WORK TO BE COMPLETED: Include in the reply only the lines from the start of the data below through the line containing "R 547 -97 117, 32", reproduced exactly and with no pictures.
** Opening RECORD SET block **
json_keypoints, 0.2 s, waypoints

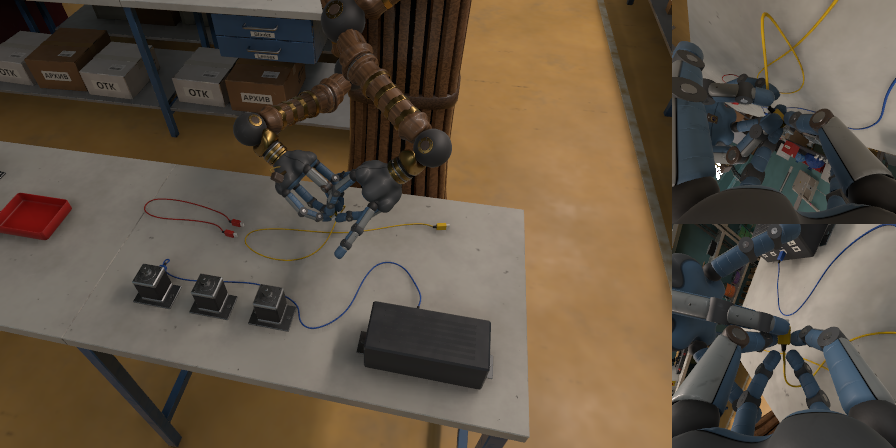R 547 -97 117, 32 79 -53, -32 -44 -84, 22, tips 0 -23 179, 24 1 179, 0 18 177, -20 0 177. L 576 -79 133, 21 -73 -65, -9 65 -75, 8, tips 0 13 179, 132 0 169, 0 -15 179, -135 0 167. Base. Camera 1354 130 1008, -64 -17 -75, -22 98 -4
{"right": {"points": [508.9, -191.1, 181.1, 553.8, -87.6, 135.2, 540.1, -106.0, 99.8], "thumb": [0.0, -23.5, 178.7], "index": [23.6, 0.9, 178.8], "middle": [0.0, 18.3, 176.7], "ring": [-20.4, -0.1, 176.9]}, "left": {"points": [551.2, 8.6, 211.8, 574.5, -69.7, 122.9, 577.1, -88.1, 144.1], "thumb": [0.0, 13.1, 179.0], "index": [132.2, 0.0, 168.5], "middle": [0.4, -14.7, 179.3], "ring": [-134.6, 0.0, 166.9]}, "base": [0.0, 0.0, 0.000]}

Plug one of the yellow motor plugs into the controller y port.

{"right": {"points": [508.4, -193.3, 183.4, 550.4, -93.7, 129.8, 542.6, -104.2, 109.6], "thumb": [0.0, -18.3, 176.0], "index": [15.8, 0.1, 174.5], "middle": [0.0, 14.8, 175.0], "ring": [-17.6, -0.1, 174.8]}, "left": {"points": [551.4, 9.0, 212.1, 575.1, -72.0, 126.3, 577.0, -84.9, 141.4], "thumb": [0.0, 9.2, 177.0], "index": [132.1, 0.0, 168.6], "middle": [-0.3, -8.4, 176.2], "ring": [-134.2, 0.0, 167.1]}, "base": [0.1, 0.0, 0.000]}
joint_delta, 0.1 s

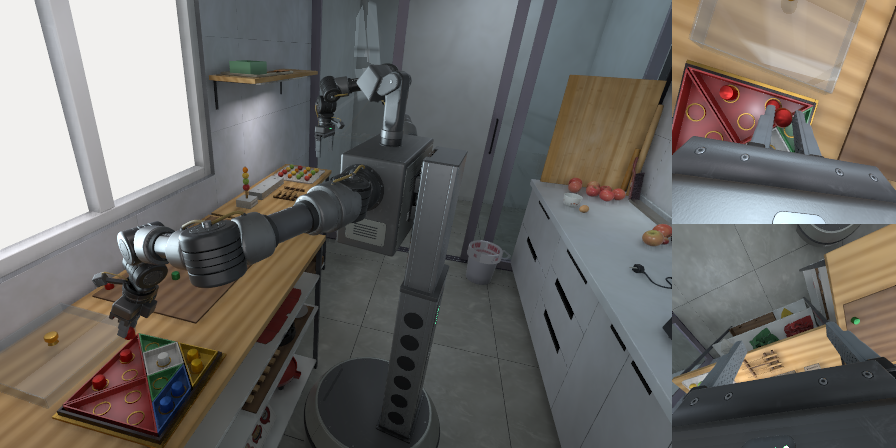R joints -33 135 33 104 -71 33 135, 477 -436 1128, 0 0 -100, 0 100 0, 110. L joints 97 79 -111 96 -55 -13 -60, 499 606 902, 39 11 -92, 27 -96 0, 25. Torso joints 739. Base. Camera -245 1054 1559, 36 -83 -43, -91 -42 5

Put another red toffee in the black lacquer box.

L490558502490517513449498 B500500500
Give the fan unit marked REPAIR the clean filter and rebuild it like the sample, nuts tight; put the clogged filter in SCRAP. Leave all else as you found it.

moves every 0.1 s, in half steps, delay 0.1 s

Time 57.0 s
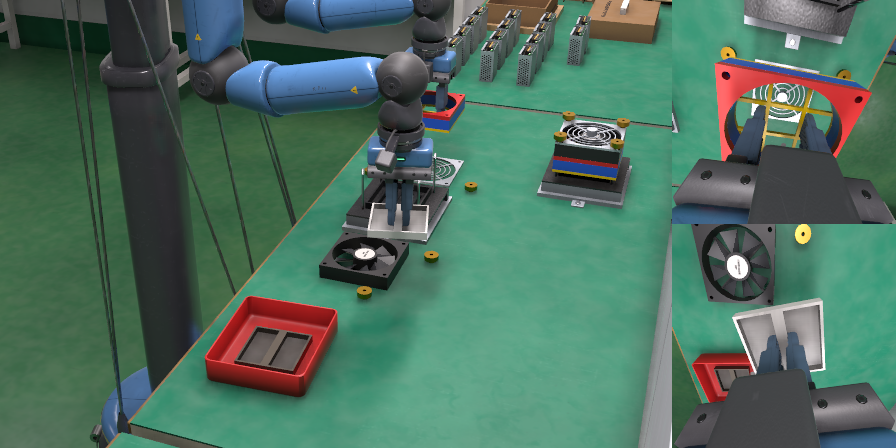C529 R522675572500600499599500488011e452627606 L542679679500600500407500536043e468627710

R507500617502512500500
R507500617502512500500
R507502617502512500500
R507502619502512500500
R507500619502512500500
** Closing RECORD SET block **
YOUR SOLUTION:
json_keypoints, 0.2 s, waypoints

R 547 -97 117, 32 79 -53, -32 -44 -84, 22, tips 0 -23 179, 24 1 179, 0 18 177, -20 0 177. L 576 -79 133, 21 -73 -65, -9 65 -75, 8, tips 0 13 179, 132 0 169, 0 -15 179, -135 0 167. Base. Camera 1354 130 1008, -64 -17 -75, -22 98 -4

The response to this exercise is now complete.